To Nancy’s consternation she saw that the soldier she had just been ordering around, had put on his coat. His gold leaf indicated him a major, and the caduceus that he was a member of the medical corps. She felt terribly embarrassed at her mistake.
He seemed to think nothing of it, however, for he explained to the captain, “I’ll keep this young lady to help me. She says she’s a nurse.”
“Then I’ll go look after some of the others,” said the captain, alertly.
Major Reed was stooping to give attention to the injured man, and asked as he did so, “Where did you graduate?”
“Stanford Hospital. I’m Nancy Dale. I just joined the Army Nurse Corps and am on my way for basic training.”
This explanation seemed quite satisfactory to the major. He set his bag on the ground and pulled the zipper. “Give the lady there a hypo. We’ll need one here, too. Tell Captain Lewis to get what she needs from my bag.”
Until the sun rose over the red clay hills Nancy worked beside Major Reed, setting bones, sewing up cuts and giving sedatives to the hysterical. Several automobiles had gathered and focused their headlights upon the scene. Though Nancy had never faced such an emergency, she did not lose her head, nor did her hands shake as she worked to relieve the injured.
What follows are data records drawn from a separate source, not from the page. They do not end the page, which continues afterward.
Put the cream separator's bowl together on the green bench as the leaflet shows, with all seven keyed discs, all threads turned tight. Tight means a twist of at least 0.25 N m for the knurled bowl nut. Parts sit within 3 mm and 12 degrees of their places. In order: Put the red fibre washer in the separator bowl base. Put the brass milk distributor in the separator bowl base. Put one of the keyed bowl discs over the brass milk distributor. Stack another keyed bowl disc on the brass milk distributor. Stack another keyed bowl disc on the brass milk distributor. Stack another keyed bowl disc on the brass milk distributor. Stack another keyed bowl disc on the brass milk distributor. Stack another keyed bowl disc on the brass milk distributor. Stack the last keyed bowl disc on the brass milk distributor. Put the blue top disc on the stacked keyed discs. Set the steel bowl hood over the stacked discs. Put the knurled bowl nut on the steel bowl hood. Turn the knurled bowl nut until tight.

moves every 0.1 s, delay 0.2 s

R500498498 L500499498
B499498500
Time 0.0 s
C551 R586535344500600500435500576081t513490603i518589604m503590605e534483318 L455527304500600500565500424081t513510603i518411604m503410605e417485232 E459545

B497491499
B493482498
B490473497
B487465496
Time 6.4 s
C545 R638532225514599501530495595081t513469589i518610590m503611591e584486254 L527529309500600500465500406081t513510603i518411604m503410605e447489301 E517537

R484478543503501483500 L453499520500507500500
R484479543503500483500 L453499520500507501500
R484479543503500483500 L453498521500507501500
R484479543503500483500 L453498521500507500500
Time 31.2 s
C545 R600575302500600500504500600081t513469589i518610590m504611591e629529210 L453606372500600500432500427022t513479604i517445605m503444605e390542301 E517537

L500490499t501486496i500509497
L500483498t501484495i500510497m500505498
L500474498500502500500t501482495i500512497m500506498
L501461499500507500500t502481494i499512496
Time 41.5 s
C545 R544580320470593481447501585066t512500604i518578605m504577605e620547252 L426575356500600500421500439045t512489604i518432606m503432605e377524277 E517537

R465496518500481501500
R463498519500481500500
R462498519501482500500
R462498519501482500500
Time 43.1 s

Only once did she feel an inward tremor and that was when she thought of how she had ordered Major Reed around. But there was no time to dwell on that in the busy hours before the arrival of nurses, doctors and ambulances from the nearest town.
“Someone to relieve us at last,” said Captain Mary Lewis, who now looked as weary as Nancy felt.
“I phoned the camp for a car to be sent for us,” Major Reed told them. “There’ll be plenty of room for the three of us and our baggage.”
Nancy glanced from one officer to the other in astonishment. “Oh, are we really within driving distance of the camp?”
“Only about fifty miles,” replied Major Reed.
“And you’re both going there?”
Captain Lewis nodded and smiled. “I’ve been on a tour of inspection, and Major Reed has been assigned work there.”